Check for existing topics, there should be one called localhost.code.orders created by Debezium

-- show that all our topics are there
kafka-topics --zookeeper localhost:2181 --list

And we can run a console consumer to dump the contents of the debezium topic

kafka-avro-console-consumer --bootstrap-server=localhost:9092 --topic=localhost.code.orders

start ksql, look around and create the ksql objects

-- start ksql-cli and initialize the clickstream topics
ksql 

-- note the topic localhost.code.orders from connect-debezium

list topics;

-- now set up out orders table step by step
-- if the stream is already in avro, we do not even have to specify columns

create stream orders_raw with (kafka_topic = 'localhost.code.orders', value_format = 'AVRO', timestamp='ordertime');


-- but we need to cast at least the price to bigint
create stream orders as select id, product, cast(price as bigint) price, user_id, ordertime from orders_raw;


-- select product, count(*), sum(price) from orders window tumbling (size 15 seconds) group by product;

-- now the aggregating table
create table orders_per_min as select product, sum(price) amount from orders window hopping (size 60 seconds, advance by 15 seconds) group by product;

-- and enrich that with the event timestamp
CREATE TABLE orders_per_min_ts WITH (value_format='JSON') as select rowTime as event_ts, * from orders_per_min;

list streams;
list tables;
list topics;

load kafka topics into elastic

Now we load things into elastic and prepare them for grafana. I have messed um something in my dashboard jason and it only loads if I load the original one first.
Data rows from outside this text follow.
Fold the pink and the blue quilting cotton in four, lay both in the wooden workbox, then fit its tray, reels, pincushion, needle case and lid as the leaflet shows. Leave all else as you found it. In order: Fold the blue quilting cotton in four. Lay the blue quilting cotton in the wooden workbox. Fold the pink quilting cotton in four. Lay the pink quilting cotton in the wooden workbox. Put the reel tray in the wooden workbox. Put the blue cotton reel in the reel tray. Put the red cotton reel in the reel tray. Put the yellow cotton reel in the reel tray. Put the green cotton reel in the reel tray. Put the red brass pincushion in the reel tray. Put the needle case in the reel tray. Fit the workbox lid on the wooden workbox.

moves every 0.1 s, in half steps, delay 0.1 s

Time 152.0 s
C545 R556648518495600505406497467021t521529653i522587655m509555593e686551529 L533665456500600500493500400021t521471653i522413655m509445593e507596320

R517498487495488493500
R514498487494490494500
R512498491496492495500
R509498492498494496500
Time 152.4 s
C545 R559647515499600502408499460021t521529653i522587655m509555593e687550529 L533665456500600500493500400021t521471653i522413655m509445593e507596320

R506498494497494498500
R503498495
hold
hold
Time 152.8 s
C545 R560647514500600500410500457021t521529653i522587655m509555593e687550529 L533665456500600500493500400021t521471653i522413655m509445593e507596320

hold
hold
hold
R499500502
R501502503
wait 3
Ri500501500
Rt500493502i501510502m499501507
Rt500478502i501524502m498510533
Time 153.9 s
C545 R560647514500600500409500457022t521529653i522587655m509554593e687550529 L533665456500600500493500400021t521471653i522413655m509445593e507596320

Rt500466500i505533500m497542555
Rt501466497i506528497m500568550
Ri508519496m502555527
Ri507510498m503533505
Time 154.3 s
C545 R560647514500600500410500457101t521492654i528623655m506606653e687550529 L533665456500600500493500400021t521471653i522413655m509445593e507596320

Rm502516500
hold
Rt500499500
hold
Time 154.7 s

-- now load the streams into elastic and grafana
 cd /usr/share/doc/ksql-clickstream-demo/

./orders-to-grafana.sh

./clickstream-analysis-dashboard.sh
cp dashboard.json clickstream-analysis-dashboard.json
./clickstream-analysis-dashboard.sh

ready to view the results in your browser

open http://localhost:33000/dashboard/db/real-time-order-volume-by-product and log in using admin/admin.

Now you can enter new rows into the orders table and watch the dashboard update.

-- now play with some mysql inserts
insert into orders (product, price, user_id, ordertime) values ('lumpy', 500, 42, now());

-- here is a late order - which window does this order count against?
insert into orders (product, price, user_id, ordertime) values ('lumpy', 300, 42, date_sub(now(), interval 1 minute));

random notes. here be dragons

To build the container after changes to the Dockerfile:

docker build -t brost/stream-etl:ksql .

CREATE STREAM USER_CLICKSTREAM_ORDER AS SELECT userid, u.username, ip, u.city, request, status, bytes, o.product, o.price FROM clickstream c LEFT JOIN web_users u ON c.userid = u.user_id LEFT JOIN orders o on c.userid = o.user_id

This seems to be broken create stream orders_partby as select cast(id as integer) as id, product, cast(price as integer) as price, cast(user_id as integer) as user_id from orders_flat partition by id;

--create table spending_per_min as select user_id, sum(price) amount from orders window tumbling (size 2 minutes) group by user_id ;

--create table user_tally as select user_id, sum(price) amount from orders group by user_id;

No SUM aggregate function with Schema{INT32} argument type exists!